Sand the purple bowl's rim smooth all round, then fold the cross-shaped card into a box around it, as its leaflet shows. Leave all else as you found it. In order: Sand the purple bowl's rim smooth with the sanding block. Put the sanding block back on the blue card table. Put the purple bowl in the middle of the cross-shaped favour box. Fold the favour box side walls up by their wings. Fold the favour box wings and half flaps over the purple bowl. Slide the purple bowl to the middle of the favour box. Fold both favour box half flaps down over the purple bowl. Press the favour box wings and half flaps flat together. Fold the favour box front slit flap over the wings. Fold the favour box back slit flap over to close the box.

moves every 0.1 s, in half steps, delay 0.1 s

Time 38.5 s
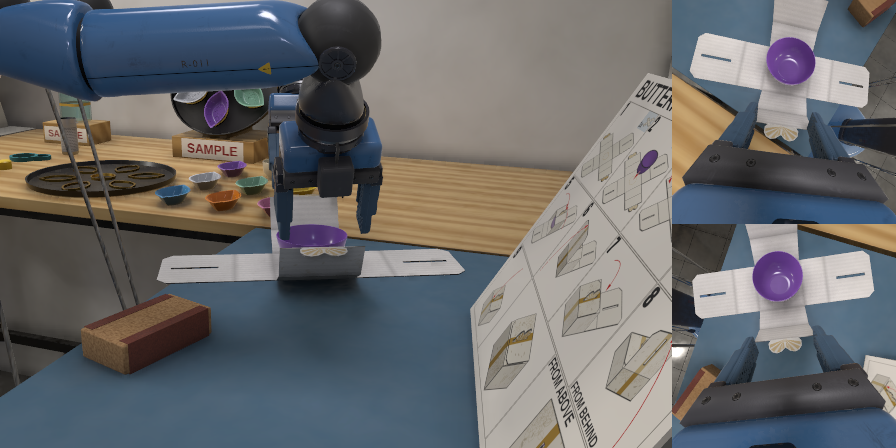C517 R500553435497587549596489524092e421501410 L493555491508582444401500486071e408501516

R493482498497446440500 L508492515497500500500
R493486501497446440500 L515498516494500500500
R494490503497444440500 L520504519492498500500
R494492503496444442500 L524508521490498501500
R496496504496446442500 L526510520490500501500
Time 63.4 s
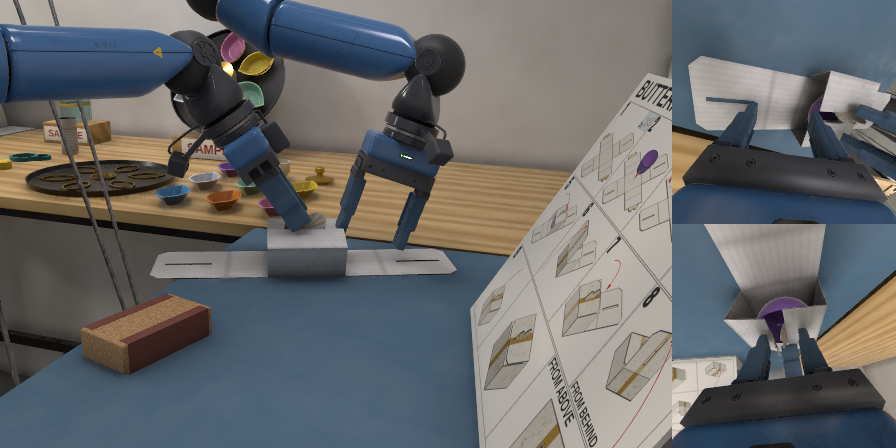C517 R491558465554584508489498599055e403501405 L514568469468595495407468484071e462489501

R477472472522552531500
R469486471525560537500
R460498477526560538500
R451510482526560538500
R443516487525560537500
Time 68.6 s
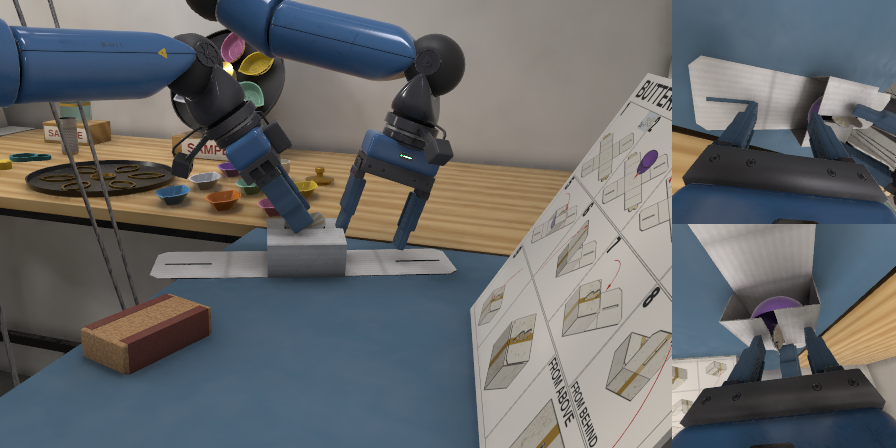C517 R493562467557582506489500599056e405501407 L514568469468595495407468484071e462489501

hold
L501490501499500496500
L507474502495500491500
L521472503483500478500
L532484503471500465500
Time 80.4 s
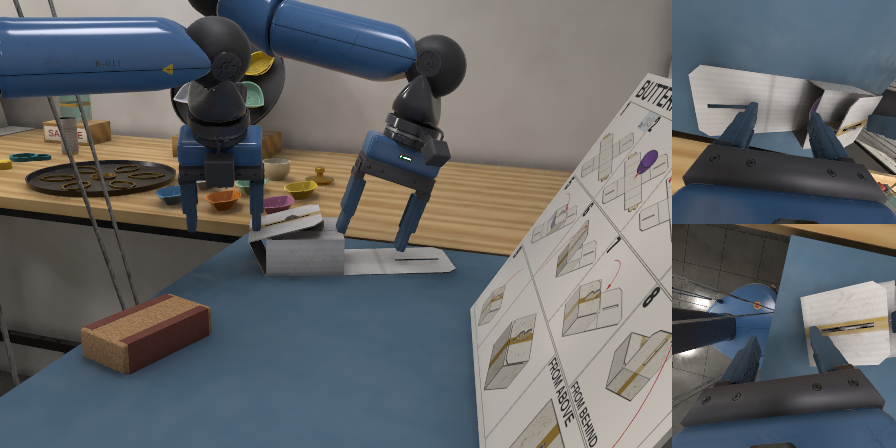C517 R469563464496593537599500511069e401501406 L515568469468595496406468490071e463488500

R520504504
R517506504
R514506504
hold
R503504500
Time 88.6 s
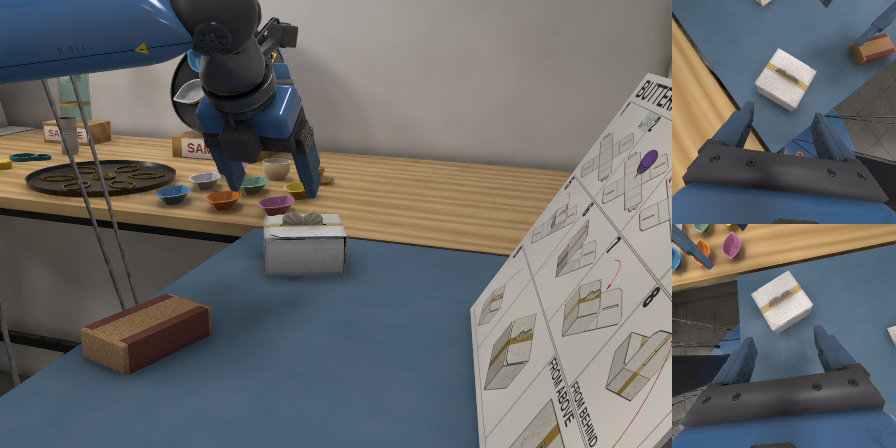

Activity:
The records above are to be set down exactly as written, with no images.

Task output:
Sand the purple bowl's rim smooth all round, then fold the cross-shaped card into a box around it, as its leaflet shows. Leave all else as you found it. In order: Sand the purple bowl's rim smooth with the sanding block. Put the sanding block back on the blue card table. Put the purple bowl in the middle of the cross-shaped favour box. Fold the favour box side walls up by their wings. Fold the favour box wings and half flaps over the purple bowl. Slide the purple bowl to the middle of the favour box. Fold both favour box half flaps down over the purple bowl. Press the favour box wings and half flaps flat together. Fold the favour box front slit flap over the wings. Fold the favour box back slit flap over to close the box.

moves every 0.1 s, in half steps, delay 0.1 s

Time 38.5 s
C517 R500553435497587549596489524092e421501410 L493555491508582444401500486071e408501516

R493482498497446440500 L508492515497500500500
R493486501497446440500 L515498516494500500500
R494490503497444440500 L520504519492498500500
R494492503496444442500 L524508521490498501500
R496496504496446442500 L526510520490500501500
Time 63.4 s
C517 R491558465554584508489498599055e403501405 L514568469468595495407468484071e462489501

R477472472522552531500
R469486471525560537500
R460498477526560538500
R451510482526560538500
R443516487525560537500
Time 68.6 s
C517 R493562467557582506489500599056e405501407 L514568469468595495407468484071e462489501

hold
L501490501499500496500
L507474502495500491500
L521472503483500478500
L532484503471500465500
Time 80.4 s
C517 R469563464496593537599500511069e401501406 L515568469468595496406468490071e463488500

R520504504
R517506504
R514506504
hold
R503504500
Time 88.6 s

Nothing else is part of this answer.